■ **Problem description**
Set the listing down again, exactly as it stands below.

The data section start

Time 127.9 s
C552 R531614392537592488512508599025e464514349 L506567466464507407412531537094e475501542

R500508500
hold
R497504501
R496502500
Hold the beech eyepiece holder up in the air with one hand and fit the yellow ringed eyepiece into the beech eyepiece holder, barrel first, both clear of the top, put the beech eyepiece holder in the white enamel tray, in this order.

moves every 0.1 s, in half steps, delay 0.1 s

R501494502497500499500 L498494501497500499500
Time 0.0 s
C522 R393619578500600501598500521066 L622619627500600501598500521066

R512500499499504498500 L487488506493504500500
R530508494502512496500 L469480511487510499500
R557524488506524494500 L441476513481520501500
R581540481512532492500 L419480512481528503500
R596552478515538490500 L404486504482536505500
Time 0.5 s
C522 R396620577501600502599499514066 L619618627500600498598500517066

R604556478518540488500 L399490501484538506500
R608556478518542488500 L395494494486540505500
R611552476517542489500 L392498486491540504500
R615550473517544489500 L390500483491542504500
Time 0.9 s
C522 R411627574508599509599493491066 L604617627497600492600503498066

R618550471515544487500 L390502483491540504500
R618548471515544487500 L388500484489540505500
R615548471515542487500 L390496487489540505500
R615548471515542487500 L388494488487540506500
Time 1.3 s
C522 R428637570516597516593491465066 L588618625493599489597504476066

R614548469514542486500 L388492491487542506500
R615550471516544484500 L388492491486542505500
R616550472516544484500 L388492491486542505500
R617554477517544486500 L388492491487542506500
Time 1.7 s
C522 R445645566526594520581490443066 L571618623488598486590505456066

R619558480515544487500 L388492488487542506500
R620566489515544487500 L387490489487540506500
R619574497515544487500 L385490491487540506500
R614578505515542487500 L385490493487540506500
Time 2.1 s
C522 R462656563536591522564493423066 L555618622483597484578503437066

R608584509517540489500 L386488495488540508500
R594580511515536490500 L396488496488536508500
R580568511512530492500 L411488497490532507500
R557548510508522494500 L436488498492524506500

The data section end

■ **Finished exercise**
Time 127.9 s
C552 R531614392537592488512508599025e464514349 L506567466464507407412531537094e475501542

R500508500
hold
R497504501
R496502500
Hold the beech eyepiece holder up in the air with one hand and fit the yellow ringed eyepiece into the beech eyepiece holder, barrel first, both clear of the top, put the beech eyepiece holder in the white enamel tray, in this order.

moves every 0.1 s, in half steps, delay 0.1 s

R501494502497500499500 L498494501497500499500
Time 0.0 s
C522 R393619578500600501598500521066 L622619627500600501598500521066

R512500499499504498500 L487488506493504500500
R530508494502512496500 L469480511487510499500
R557524488506524494500 L441476513481520501500
R581540481512532492500 L419480512481528503500
R596552478515538490500 L404486504482536505500
Time 0.5 s
C522 R396620577501600502599499514066 L619618627500600498598500517066

R604556478518540488500 L399490501484538506500
R608556478518542488500 L395494494486540505500
R611552476517542489500 L392498486491540504500
R615550473517544489500 L390500483491542504500
Time 0.9 s
C522 R411627574508599509599493491066 L604617627497600492600503498066

R618550471515544487500 L390502483491540504500
R618548471515544487500 L388500484489540505500
R615548471515542487500 L390496487489540505500
R615548471515542487500 L388494488487540506500
Time 1.3 s
C522 R428637570516597516593491465066 L588618625493599489597504476066

R614548469514542486500 L388492491487542506500
R615550471516544484500 L388492491486542505500
R616550472516544484500 L388492491486542505500
R617554477517544486500 L388492491487542506500
Time 1.7 s
C522 R445645566526594520581490443066 L571618623488598486590505456066

R619558480515544487500 L388492488487542506500
R620566489515544487500 L387490489487540506500
R619574497515544487500 L385490491487540506500
R614578505515542487500 L385490493487540506500
Time 2.1 s
C522 R462656563536591522564493423066 L555618622483597484578503437066

R608584509517540489500 L386488495488540508500
R594580511515536490500 L396488496488536508500
R580568511512530492500 L411488497490532507500
R557548510508522494500 L436488498492524506500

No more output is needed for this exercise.